Episode collection (CollectEpisode)

Image data is large. If disk space is limited, use only_success=True to discard failed episodes.
In distributed training, assign each worker a unique rank to prevent filename collisions.

Real-robot replay buffer collection

Prioritise trajectory quality. If the success rate is low, relax success_hold_steps or set a more tolerant target_ee_pose.
After collection, load the buffer with TrajectoryReplayBuffer.load() to verify the trajectory count before launching training.
To append additional demonstrations, re-run the script pointing to the same demos directory. With auto_save=True, the buffer writes incrementally without overwriting existing trajectories.

Visualization Tools#

After collection, you can inspect both output formats directly from the saved artifacts under logs/{timestamp}/.

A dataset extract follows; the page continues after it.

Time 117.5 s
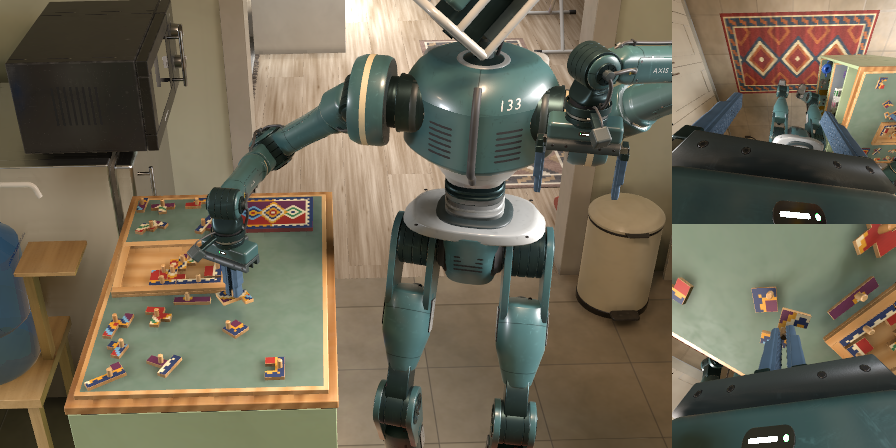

Replay buffer trajectories

Use the existing replay-buffer visualizer to inspect trajectories in logs/{timestamp}/demos/:

python toolkits/replay_buffer/visualize.py \
    --replay_dir logs/{timestamp}/demos

LeRobot datasets

Use toolkits/lerobot/visualize_lerobot_dataset.py to expand a LeRobot dataset into per-episode folders containing .jpg images and .txt step metadata:

python toolkits/lerobot/visualize_lerobot_dataset.py \
    --dataset-path logs/{timestamp}/collected_data \
    --output-dir logs/{timestamp}/collected_data_visualized

The tool reads meta/info.json plus each episode_*.parquet file, then creates output like episode_000000/step_000003_image.jpg and episode_000000/step_000003.txt for quick inspection.